I seriously can't afford a therapist. If I felt like I was a danger to myself or my family id take action but I don't feel that far gone.
I picked up some SAM-e .. Supposed to be a natural mood enhancer...
Just want things to be normal again
Re: Ppd /severe anxiety/phobic delusions sorry this is long
Please call the HOPE line-1-800-PPD-MOMS (1-800-773-6667).
1800ppdmoms.org
I'm concerned for you and they might be able to help you find some resources.
This feeling of dispair is hard to deal with everyday. My husband doesn't understand and all he can do is tell me over and over that there are no bugs in our house. He is a teacher and deals with stress all day at work and then comes home to a panicked, sleep deprived wife. I'm not as attentive as I should and used to be with my kids and all day everyday I am inspecting things and on constant "watch"... It's just exhausting
I've lost 6 lbs because of constant stomach knots and can barely control my bowels (sorry I know that's tmi)
But that alone makes me realize that this is more serious than what I can mentally handle alone
I was initially self medicating by drinking a few glasses of wine every night because that would atleast allow me to pass out.. But after awhile I realized it was exacerbating the problem. This is my 3rd day with no alcohol and taking the Sam e ... I still feel anxious but the depression isn't as prevalent.
They have social work therapists that do free sessions because they are about to complete their masters etc.
Do you happen to have anything like a women's center you can call.
I think this is very close to an emergency situation for you.
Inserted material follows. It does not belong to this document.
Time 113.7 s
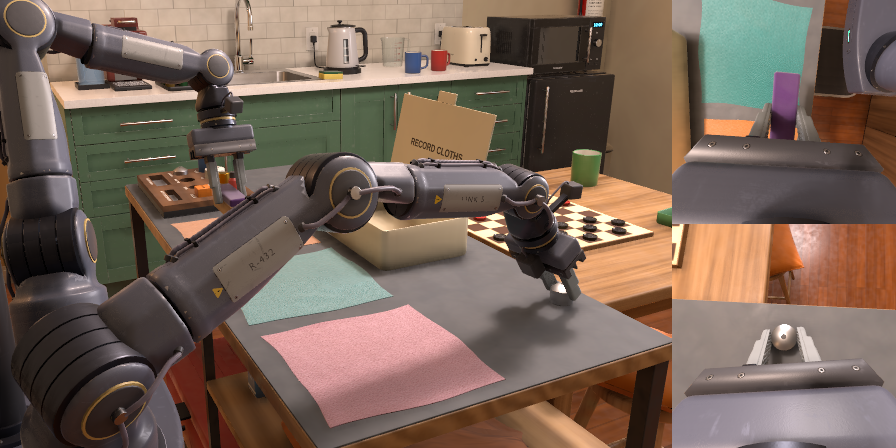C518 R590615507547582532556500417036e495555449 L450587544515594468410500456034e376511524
If this is how I react to the suspicion of bed bugs what will I do if we actually had them?? That scares me more than anything
I am so glad to see you seeking help. This is huge of you. I hope that you can get into continuous care to help you through all of this. I wish you the best in your session today and I know you can get through this!
Our Little Raspberry Born 3/27/12
Harry Styles = Life Ruiner
There’s a lightning in your eyes I can't deny
Then there’s me inside a sinking boat running out of time
Without you I'll never make it out alive
But I know, yes, I know we’ll be alright
-----------------------------------------------------------------------
J. 1.14.13 my reason for breathing
It's weird.. I am still scared of bed bugs and have it in my head that they could be here but this medicine isn't allowing me to get panicky.. Even if I try... It's like that part of my brain is off.
I'll be hanging out on these boards a lot more I think, so much support! I thank each and every one of you
I recognize your precious SN from lurking.
Please hang around. So strong of you get help for you and your fam. =D>
I'm so glad you're getting help. Thinking of you!
I know this is the first day of meds and I have to work on getting away from this phobia. I'm counting on time lapsing and the realization that comes with that that would prove to me I don't have bugs. I'm not convinced yet .. Especially since some experts told me that mark looked like fecal. It's like my rational mind is telling me "the walls are all scuffed up in this place every color of the rainbow.. And.. You have two young children who run around with dirty hands, food, toys, etc" but then the paranoid side says "you better check that outlet again and inspect the inside of the couch" which unfortunately is what won over. It's a compulsion that I can't help myself from. I'm so terrified at the thought of bed bugs but these meds are keeping the physical aspects of a manic episode from happening. Which is good! So instead of crying and shaking in the corner I'm sitting on the couch reading the bump and calmly thinking about things..
Seriously though, for a Internet community, you guys are really awesome.